There are straight line-of-sight 'sacbes' or roads, networked all over central America. These can be seen from spy satellites if cleared of overgrown vegetation. (Just about every other hill on the Yucatan peninsula is actually a vine and tree covered pyramid.) They independently came up with the concept of zero in 357 AD. Yet the Maya didn't use the wheel, despite having wheeled toys.

Megalithic architecture is almost always a stone calendar. (It may serve other religious or governmental uses, too.) The pit and the pendulum, (also known as a plumb bob,) combined with advanced math, can tell you where and when you are located with a fair degree of accuracy. There are dead monarchs entombed under most of the big cathedrals in Europe. Freemasons don't run the country, but a bunch of 'em did help found the country.

The Maya perfected stone-age knapping of delicate obsidian blades. Obsidian is volcanic glass. The state of the art scalpel blades in use for eye and heart surgery today, are obsidian blades.

The cutting edge approaches one micron in thickness. It's sharper than any steel blade that we can manufacture today. That degree of sharpness can slice individual cells. This greatly reduces bruising and tissue damage. Like a papercut or a razor cut, as opposed to a cut with a bread knife.

Archimedes may have invented a pocket calculator. Hero invented a steam engine in ancient Alexandria. (Though we're not sure what else he might have invented because the library burned down.) Medieval librarian monks came up with the idea of index cards.

Da Vinci designed a helicopter 400 years ago. Most of our technology is very very old. We just refine and apply it in cleverer and cleverer ways. But we still can't predict the weather next week accurately. And if no one wants it, or if no one believes your hype, your product won't sell.

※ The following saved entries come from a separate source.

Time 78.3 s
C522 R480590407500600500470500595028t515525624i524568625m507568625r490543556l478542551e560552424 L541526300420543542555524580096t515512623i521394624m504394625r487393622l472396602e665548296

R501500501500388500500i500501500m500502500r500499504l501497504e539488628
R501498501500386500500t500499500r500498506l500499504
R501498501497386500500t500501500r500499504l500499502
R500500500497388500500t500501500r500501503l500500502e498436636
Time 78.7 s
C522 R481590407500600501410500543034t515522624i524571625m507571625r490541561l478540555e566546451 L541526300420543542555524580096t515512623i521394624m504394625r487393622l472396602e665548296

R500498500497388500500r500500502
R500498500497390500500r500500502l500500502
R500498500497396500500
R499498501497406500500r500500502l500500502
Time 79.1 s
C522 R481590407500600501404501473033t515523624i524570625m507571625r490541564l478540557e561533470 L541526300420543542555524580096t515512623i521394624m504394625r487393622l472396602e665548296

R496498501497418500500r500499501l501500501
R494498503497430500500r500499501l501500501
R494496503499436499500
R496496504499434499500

So since we're talking about wild guesses and things that seem to work... I predict a large volcanic eruption between now and 2012 that will result in a volcanic winter and global cooling. I also predict a major earthquake in California between now and 2012 will happen within a few days of a full moon or an eclipse. And if I'm wrong, who cares? I guessed.

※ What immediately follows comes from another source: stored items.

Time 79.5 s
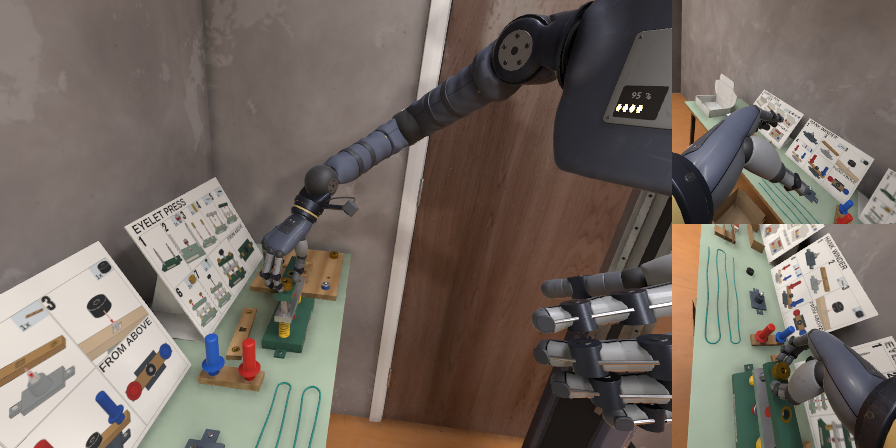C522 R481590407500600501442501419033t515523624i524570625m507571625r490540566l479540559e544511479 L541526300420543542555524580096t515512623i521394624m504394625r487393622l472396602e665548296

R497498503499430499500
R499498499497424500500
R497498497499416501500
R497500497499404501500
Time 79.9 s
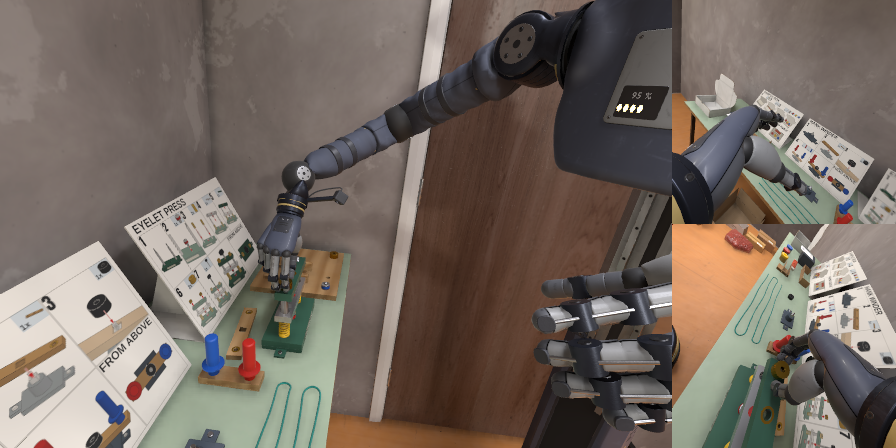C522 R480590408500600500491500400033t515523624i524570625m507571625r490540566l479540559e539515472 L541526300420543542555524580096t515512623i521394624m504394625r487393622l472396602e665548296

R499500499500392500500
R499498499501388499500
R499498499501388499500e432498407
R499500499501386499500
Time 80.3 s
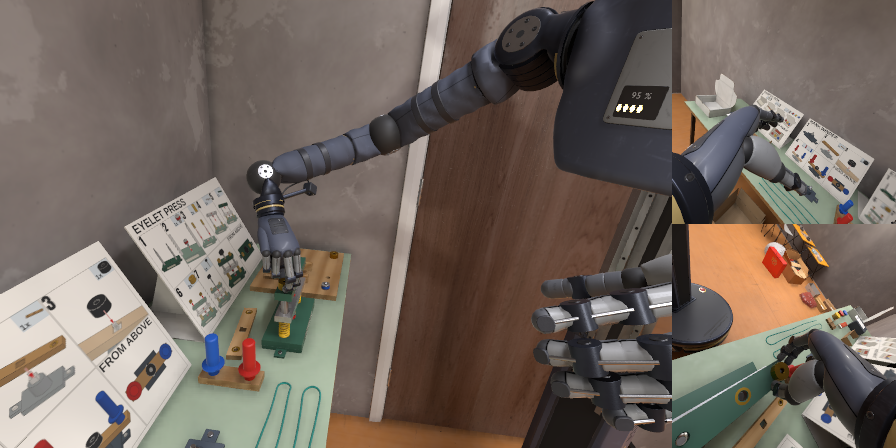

We are reliving the too rich and too thin goth 1980s, (with a crazed, minimalist, perky, citrus, Barbie, wasabi infusion.) Loud prints and colors are still generally a bad idea, even when balanced with black. The satire well shall never run dry. (Until I'm in charge, and then everything will become deadly serious.) If mullets make a comeback I'm packing up my toys and going home. If your delicate sensibilities aren't being challenged and offended, you're clearly not paying attention to the whackjobs all around you.